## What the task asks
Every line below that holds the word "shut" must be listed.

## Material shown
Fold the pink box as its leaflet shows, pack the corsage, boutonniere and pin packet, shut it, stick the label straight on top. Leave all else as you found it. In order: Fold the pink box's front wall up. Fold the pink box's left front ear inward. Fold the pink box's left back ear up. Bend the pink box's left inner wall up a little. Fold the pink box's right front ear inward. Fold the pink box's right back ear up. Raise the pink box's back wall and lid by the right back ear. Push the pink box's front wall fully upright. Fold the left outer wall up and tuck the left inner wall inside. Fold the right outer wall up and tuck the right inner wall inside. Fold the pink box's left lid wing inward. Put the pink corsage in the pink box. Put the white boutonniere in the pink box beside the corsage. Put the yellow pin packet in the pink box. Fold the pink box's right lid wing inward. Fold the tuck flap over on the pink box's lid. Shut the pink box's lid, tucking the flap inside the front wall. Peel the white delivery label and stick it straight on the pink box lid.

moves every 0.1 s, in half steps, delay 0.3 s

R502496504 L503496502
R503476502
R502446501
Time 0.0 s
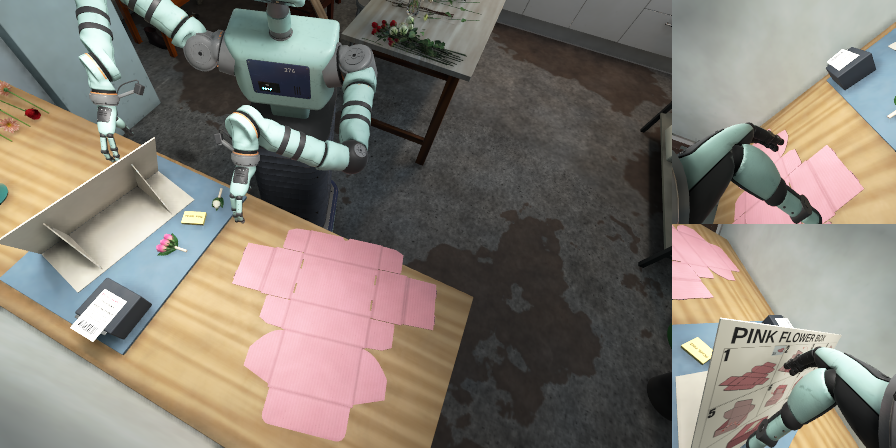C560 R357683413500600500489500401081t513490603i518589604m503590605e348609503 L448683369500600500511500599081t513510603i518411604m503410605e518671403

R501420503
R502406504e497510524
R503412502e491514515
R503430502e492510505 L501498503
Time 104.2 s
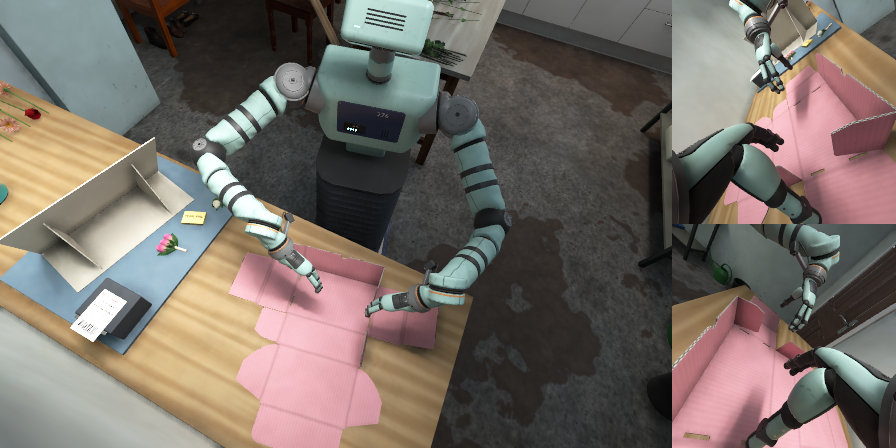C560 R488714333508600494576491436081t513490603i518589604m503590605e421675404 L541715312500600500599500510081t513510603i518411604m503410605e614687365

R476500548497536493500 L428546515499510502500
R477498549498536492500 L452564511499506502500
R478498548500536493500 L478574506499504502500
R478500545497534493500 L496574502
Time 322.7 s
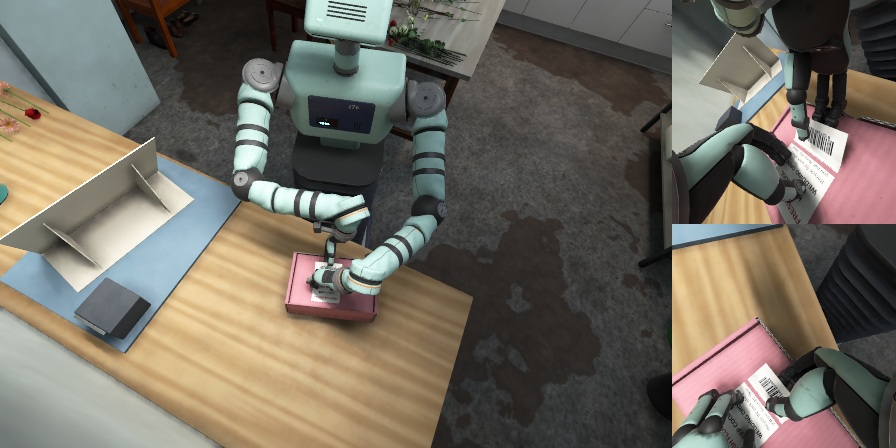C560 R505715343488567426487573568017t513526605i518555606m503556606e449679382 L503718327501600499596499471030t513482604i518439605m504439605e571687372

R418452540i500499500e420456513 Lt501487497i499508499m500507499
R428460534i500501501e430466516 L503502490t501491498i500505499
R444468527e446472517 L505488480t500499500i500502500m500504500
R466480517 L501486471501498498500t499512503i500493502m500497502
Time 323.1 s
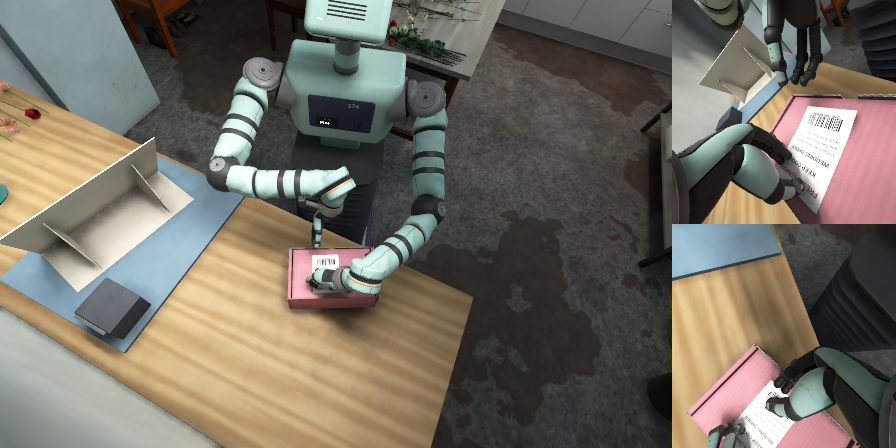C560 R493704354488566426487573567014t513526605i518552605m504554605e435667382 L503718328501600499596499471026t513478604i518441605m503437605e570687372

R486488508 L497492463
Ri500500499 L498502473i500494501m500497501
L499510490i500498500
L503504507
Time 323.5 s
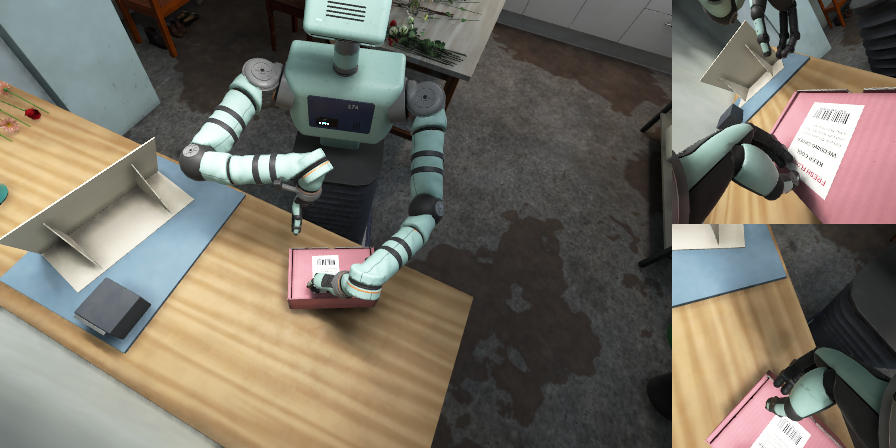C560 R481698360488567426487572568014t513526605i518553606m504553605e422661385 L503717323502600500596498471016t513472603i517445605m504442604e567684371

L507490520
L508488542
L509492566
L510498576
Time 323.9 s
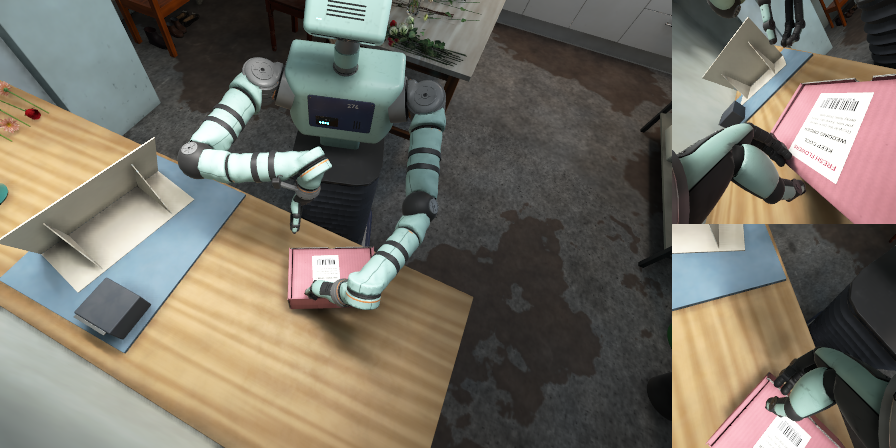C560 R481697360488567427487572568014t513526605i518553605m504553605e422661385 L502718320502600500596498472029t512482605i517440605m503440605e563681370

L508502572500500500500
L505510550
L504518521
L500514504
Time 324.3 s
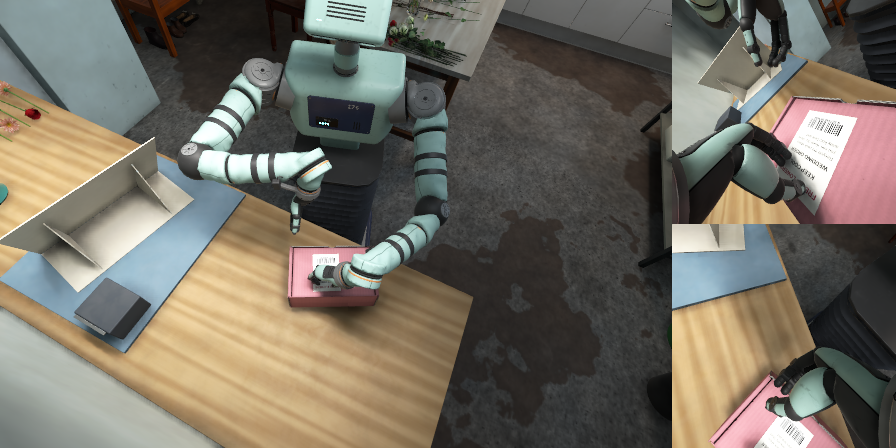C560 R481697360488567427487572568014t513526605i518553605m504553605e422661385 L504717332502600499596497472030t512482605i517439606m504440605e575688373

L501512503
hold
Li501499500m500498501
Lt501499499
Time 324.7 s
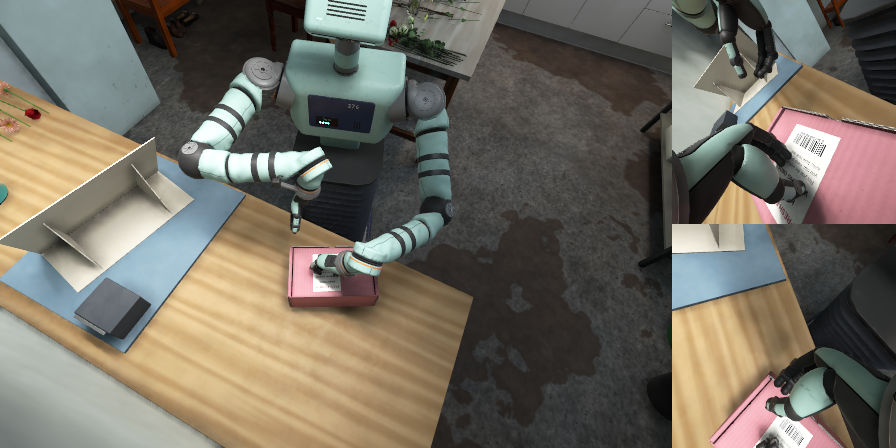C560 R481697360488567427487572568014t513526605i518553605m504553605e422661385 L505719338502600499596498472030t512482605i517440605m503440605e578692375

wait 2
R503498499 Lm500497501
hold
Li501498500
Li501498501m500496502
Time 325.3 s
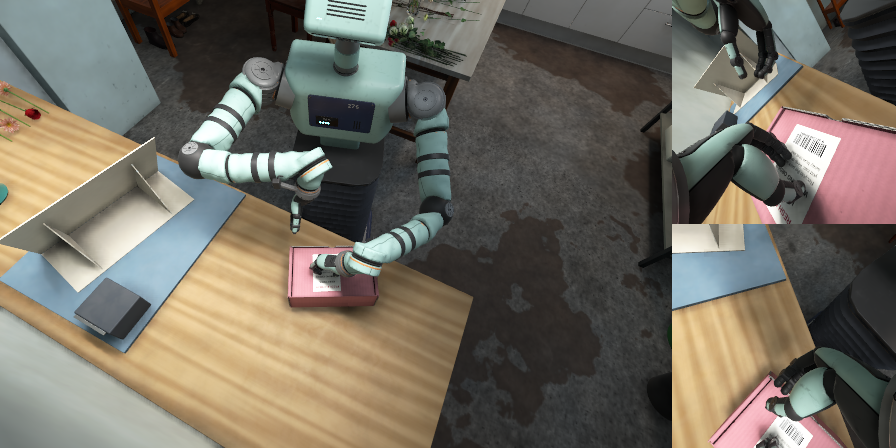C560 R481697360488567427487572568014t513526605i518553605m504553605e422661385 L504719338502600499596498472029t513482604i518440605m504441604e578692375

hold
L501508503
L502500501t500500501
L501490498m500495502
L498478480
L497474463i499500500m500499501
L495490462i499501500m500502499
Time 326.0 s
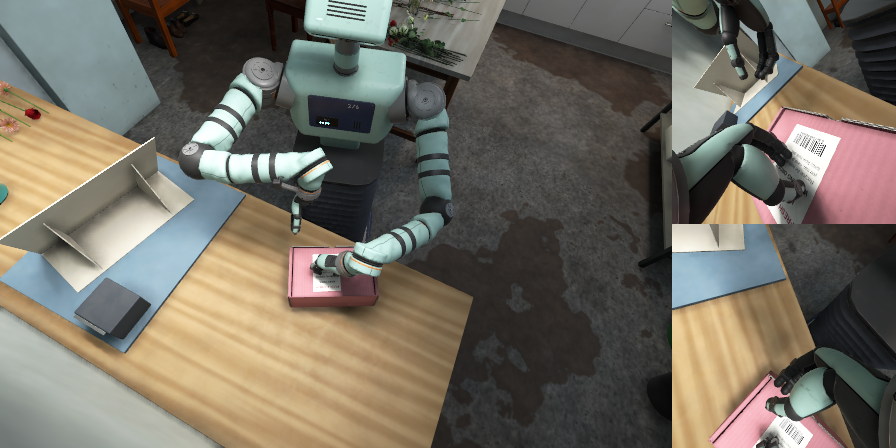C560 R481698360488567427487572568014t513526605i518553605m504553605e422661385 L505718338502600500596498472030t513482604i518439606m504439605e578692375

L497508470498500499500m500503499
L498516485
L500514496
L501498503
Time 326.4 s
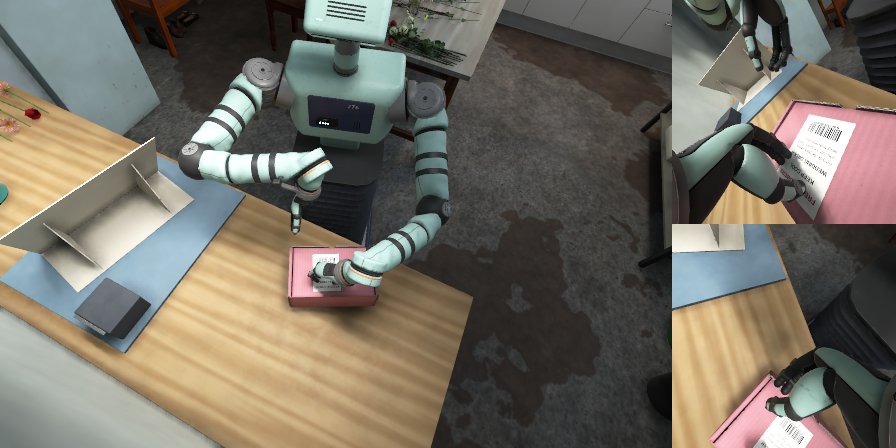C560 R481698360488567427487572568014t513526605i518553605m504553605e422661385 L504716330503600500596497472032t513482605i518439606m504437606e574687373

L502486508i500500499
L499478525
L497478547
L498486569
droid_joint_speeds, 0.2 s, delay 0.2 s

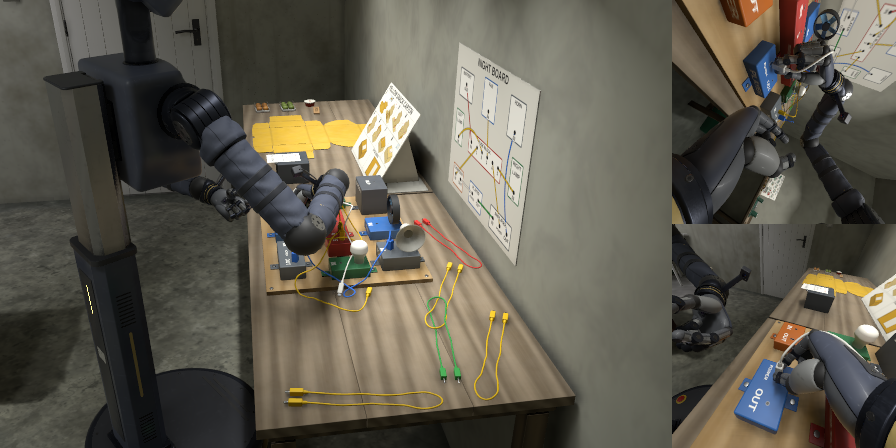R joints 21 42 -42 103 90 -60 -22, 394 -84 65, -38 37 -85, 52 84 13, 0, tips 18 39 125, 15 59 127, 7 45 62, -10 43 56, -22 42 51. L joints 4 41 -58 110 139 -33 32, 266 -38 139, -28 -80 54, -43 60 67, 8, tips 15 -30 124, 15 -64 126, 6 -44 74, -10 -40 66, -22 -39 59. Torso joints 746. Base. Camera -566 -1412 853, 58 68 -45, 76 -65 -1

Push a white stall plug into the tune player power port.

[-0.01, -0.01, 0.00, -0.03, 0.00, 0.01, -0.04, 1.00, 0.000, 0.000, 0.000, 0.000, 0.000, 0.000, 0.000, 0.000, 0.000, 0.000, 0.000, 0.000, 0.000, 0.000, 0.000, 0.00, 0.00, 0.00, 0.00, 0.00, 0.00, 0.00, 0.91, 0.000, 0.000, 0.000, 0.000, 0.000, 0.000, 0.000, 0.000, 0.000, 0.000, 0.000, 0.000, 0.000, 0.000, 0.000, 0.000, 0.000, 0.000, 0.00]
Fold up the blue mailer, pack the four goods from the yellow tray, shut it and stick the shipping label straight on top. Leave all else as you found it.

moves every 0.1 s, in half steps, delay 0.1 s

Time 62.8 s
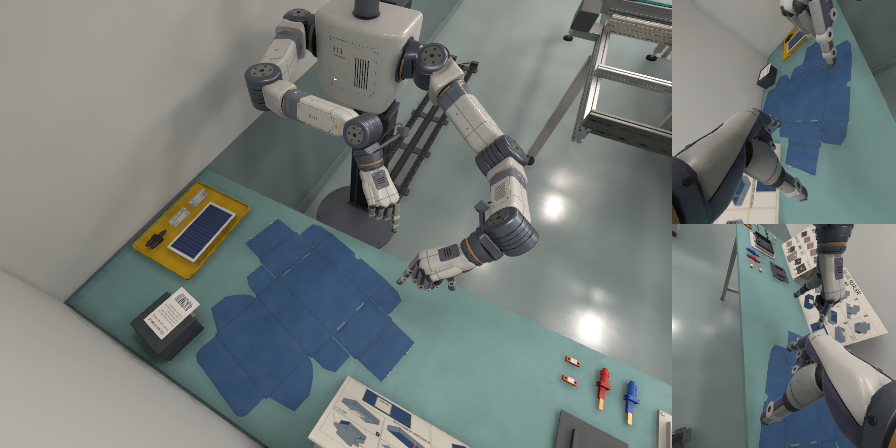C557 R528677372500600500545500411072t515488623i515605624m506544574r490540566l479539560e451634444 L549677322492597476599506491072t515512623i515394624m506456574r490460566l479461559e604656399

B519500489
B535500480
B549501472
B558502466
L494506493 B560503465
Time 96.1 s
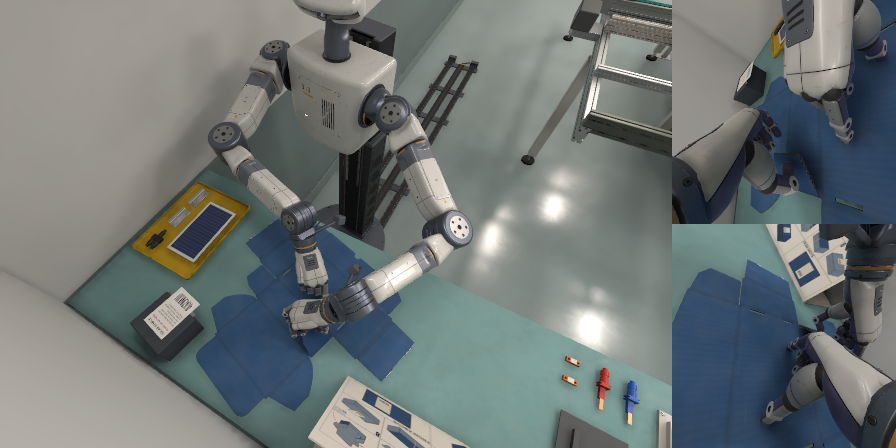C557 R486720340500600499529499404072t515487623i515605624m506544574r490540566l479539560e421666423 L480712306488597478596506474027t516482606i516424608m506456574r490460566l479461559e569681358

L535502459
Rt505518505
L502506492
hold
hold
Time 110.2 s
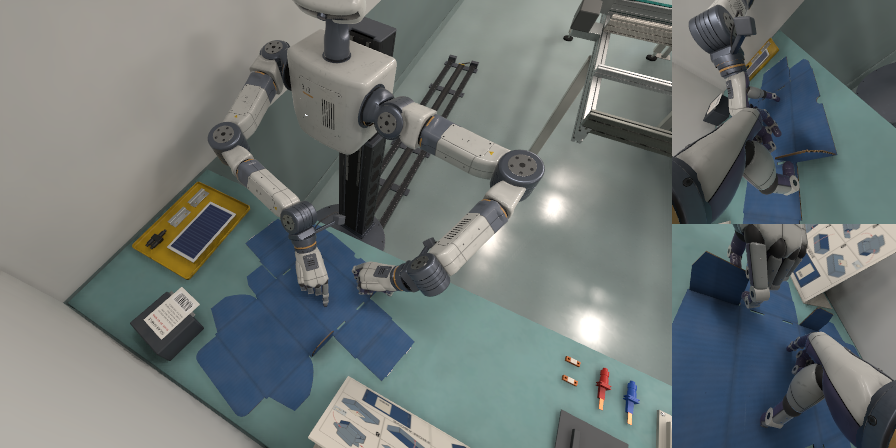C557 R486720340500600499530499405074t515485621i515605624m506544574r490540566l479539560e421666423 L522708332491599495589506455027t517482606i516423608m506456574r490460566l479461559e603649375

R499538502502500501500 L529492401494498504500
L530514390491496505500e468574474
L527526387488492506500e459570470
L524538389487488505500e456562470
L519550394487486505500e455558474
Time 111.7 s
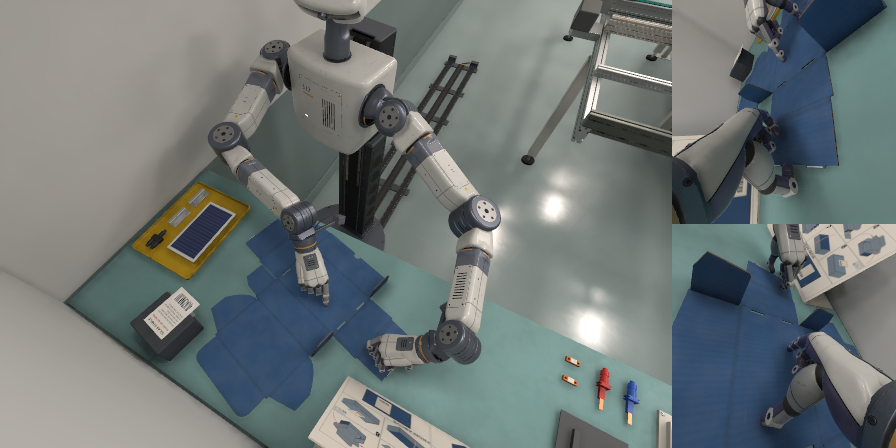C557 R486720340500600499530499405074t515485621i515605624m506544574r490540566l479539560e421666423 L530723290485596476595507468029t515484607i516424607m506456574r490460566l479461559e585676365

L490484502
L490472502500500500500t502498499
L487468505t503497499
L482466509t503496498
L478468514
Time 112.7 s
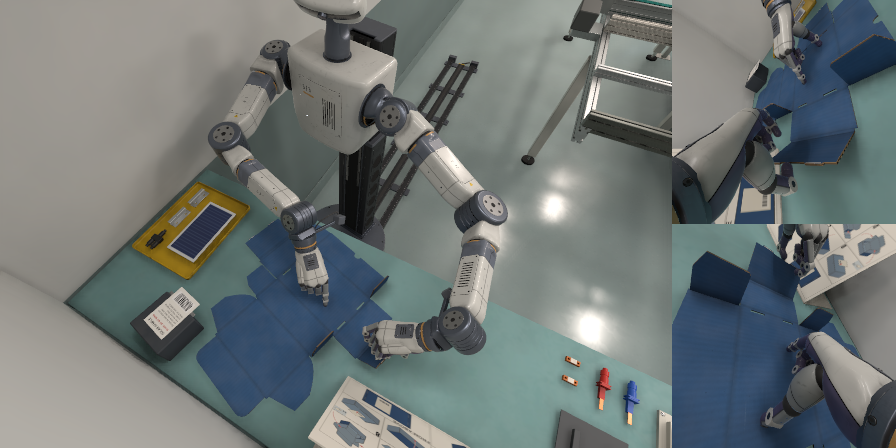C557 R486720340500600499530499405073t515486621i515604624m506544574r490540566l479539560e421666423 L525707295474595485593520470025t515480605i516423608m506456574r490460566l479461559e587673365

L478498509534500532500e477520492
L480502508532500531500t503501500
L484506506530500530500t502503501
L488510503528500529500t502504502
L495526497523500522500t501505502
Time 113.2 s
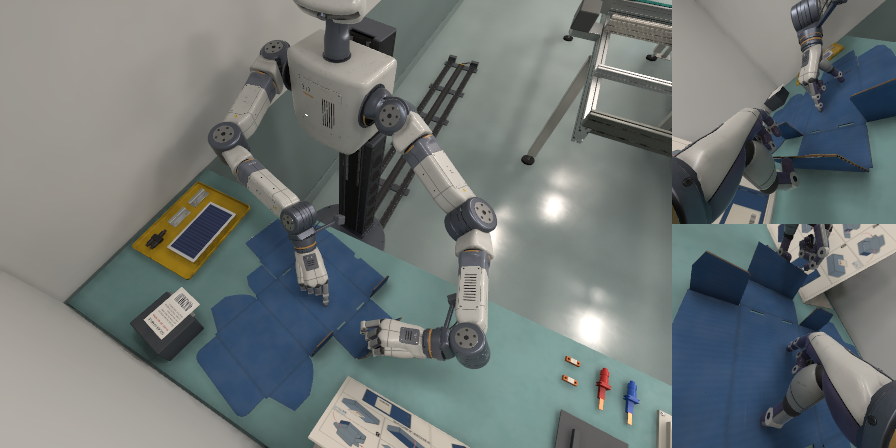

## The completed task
Fold the pink box as its leaflet shows, pack the corsage, boutonniere and pin packet, shut it, stick the label straight on top. Leave all else as you found it. In order: Fold the pink box's front wall up. Fold the pink box's left front ear inward. Fold the pink box's left back ear up. Bend the pink box's left inner wall up a little. Fold the pink box's right front ear inward. Fold the pink box's right back ear up. Raise the pink box's back wall and lid by the right back ear. Push the pink box's front wall fully upright. Fold the left outer wall up and tuck the left inner wall inside. Fold the right outer wall up and tuck the right inner wall inside. Fold the pink box's left lid wing inward. Put the pink corsage in the pink box. Put the white boutonniere in the pink box beside the corsage. Put the yellow pin packet in the pink box. Fold the pink box's right lid wing inward. Fold the tuck flap over on the pink box's lid. Shut the pink box's lid, tucking the flap inside the front wall. Peel the white delivery label and stick it straight on the pink box lid.
Fold up the blue mailer, pack the four goods from the yellow tray, shut it and stick the shipping label straight on top. Leave all else as you found it.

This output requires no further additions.